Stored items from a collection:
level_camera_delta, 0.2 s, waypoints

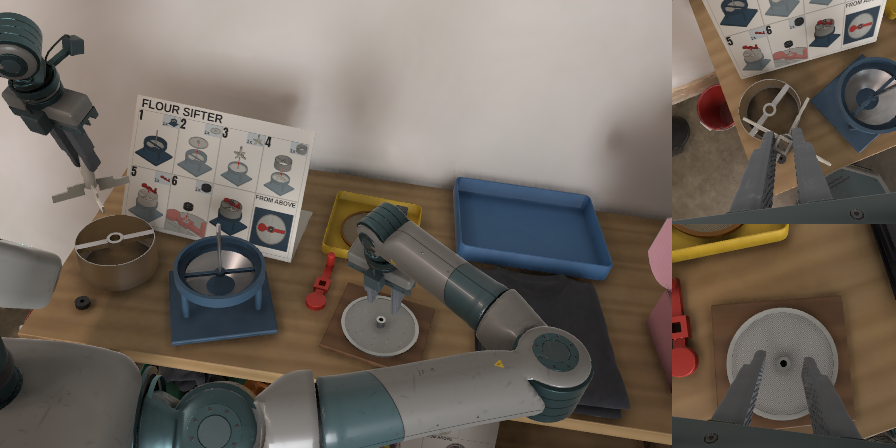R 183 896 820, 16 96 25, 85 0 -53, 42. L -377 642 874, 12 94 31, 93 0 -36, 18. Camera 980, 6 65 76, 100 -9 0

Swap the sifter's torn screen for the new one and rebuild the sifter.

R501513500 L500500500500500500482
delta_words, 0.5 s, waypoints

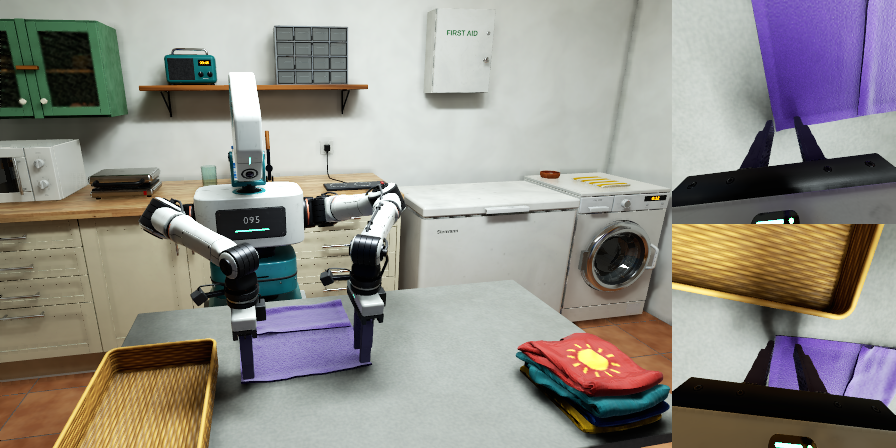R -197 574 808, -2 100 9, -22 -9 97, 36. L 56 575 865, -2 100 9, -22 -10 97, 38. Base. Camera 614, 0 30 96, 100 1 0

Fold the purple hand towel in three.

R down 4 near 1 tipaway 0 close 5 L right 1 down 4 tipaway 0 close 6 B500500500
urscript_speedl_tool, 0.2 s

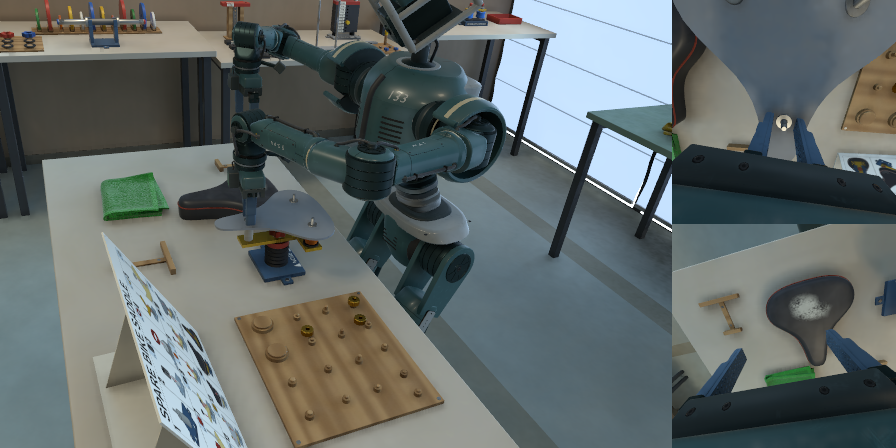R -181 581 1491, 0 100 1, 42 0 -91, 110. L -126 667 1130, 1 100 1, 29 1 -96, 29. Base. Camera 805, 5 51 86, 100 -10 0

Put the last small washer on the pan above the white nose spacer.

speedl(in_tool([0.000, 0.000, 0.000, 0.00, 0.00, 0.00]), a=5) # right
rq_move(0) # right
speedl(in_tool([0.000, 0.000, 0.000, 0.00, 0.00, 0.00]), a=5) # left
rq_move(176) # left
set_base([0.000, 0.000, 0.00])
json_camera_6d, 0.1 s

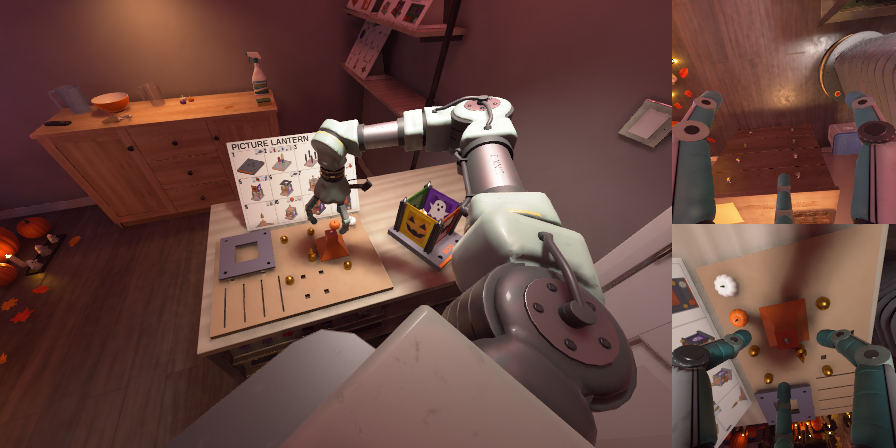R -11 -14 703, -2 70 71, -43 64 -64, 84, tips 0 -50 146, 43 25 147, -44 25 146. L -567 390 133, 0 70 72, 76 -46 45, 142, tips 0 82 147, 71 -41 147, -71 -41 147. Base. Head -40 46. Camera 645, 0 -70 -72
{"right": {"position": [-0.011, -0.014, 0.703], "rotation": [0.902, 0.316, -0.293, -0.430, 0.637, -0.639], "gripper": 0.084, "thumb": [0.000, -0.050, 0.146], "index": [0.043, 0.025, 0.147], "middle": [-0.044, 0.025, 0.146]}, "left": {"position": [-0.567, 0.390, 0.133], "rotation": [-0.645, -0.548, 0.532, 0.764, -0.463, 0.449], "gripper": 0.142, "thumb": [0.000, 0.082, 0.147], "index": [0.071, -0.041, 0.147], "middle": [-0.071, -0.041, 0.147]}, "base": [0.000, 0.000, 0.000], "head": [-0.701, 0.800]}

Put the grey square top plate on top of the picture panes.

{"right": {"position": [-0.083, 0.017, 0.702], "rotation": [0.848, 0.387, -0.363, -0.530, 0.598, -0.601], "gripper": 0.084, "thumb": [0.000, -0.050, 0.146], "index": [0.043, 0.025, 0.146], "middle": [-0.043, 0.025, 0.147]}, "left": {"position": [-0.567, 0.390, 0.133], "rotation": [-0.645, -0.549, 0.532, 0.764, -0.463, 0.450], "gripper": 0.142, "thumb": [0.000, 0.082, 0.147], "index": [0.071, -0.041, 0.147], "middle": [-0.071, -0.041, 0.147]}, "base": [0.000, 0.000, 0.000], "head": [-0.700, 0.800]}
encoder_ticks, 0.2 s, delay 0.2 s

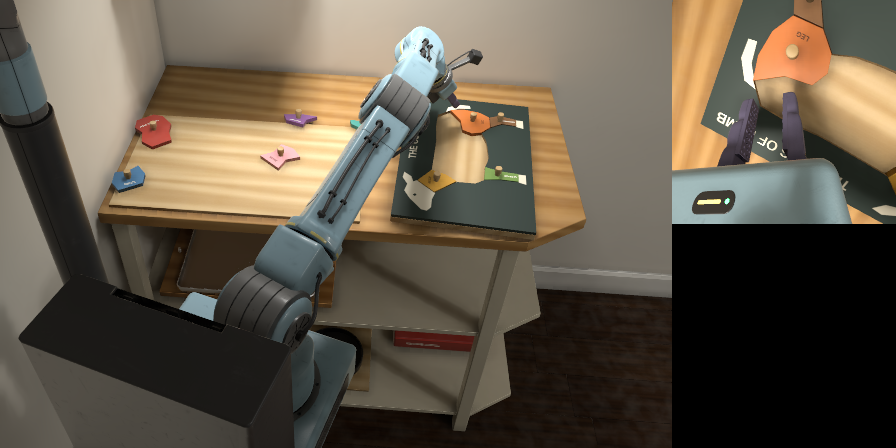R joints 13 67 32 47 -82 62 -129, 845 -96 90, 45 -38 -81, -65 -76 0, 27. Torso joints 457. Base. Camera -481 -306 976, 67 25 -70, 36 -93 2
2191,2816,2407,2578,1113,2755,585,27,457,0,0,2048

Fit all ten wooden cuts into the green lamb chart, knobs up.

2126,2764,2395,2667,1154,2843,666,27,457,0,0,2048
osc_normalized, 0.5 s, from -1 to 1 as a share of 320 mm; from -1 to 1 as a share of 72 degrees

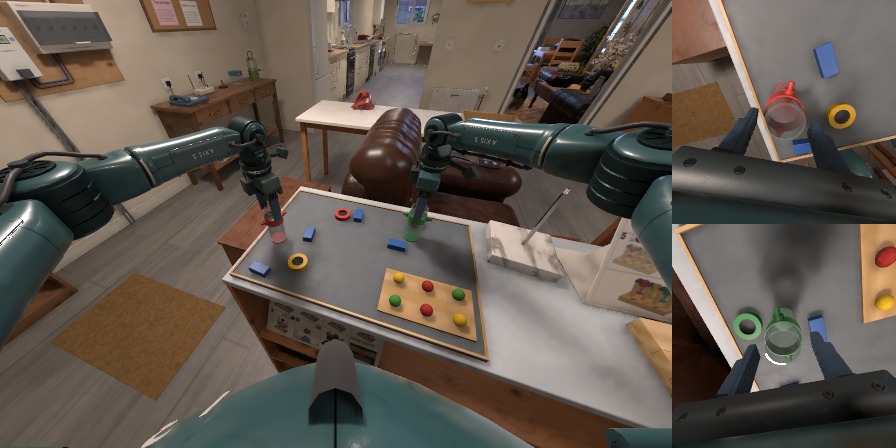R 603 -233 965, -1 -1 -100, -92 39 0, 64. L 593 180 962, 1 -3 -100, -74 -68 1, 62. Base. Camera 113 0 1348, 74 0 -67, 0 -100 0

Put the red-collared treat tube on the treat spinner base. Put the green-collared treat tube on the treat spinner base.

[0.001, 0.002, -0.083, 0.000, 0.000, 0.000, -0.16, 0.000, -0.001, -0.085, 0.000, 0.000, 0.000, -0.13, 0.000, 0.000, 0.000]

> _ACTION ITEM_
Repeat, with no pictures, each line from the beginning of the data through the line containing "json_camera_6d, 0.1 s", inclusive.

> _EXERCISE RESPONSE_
level_camera_delta, 0.2 s, waypoints

R 183 896 820, 16 96 25, 85 0 -53, 42. L -377 642 874, 12 94 31, 93 0 -36, 18. Camera 980, 6 65 76, 100 -9 0

Swap the sifter's torn screen for the new one and rebuild the sifter.

R501513500 L500500500500500500482
delta_words, 0.5 s, waypoints

R -197 574 808, -2 100 9, -22 -9 97, 36. L 56 575 865, -2 100 9, -22 -10 97, 38. Base. Camera 614, 0 30 96, 100 1 0

Fold the purple hand towel in three.

R down 4 near 1 tipaway 0 close 5 L right 1 down 4 tipaway 0 close 6 B500500500
urscript_speedl_tool, 0.2 s

R -181 581 1491, 0 100 1, 42 0 -91, 110. L -126 667 1130, 1 100 1, 29 1 -96, 29. Base. Camera 805, 5 51 86, 100 -10 0

Put the last small washer on the pan above the white nose spacer.

speedl(in_tool([0.000, 0.000, 0.000, 0.00, 0.00, 0.00]), a=5) # right
rq_move(0) # right
speedl(in_tool([0.000, 0.000, 0.000, 0.00, 0.00, 0.00]), a=5) # left
rq_move(176) # left
set_base([0.000, 0.000, 0.00])
json_camera_6d, 0.1 s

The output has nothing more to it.